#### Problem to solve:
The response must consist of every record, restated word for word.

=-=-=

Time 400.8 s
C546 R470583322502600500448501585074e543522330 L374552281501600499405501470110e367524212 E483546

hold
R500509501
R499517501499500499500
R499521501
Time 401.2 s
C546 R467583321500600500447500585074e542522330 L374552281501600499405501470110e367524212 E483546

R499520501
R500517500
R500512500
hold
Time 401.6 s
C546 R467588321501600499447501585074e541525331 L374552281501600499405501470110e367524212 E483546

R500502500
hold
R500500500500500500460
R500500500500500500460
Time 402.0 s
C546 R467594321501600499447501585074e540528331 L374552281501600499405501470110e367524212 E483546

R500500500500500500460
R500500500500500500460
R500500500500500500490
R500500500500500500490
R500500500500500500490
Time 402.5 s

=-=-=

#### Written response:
Time 400.8 s
C546 R470583322502600500448501585074e543522330 L374552281501600499405501470110e367524212 E483546

hold
R500509501
R499517501499500499500
R499521501
Time 401.2 s
C546 R467583321500600500447500585074e542522330 L374552281501600499405501470110e367524212 E483546

R499520501
R500517500
R500512500
hold
Time 401.6 s
C546 R467588321501600499447501585074e541525331 L374552281501600499405501470110e367524212 E483546

R500502500
hold
R500500500500500500460
R500500500500500500460
Time 402.0 s
C546 R467594321501600499447501585074e540528331 L374552281501600499405501470110e367524212 E483546

R500500500500500500460
R500500500500500500460
R500500500500500500490
R500500500500500500490
R500500500500500500490
Time 402.5 s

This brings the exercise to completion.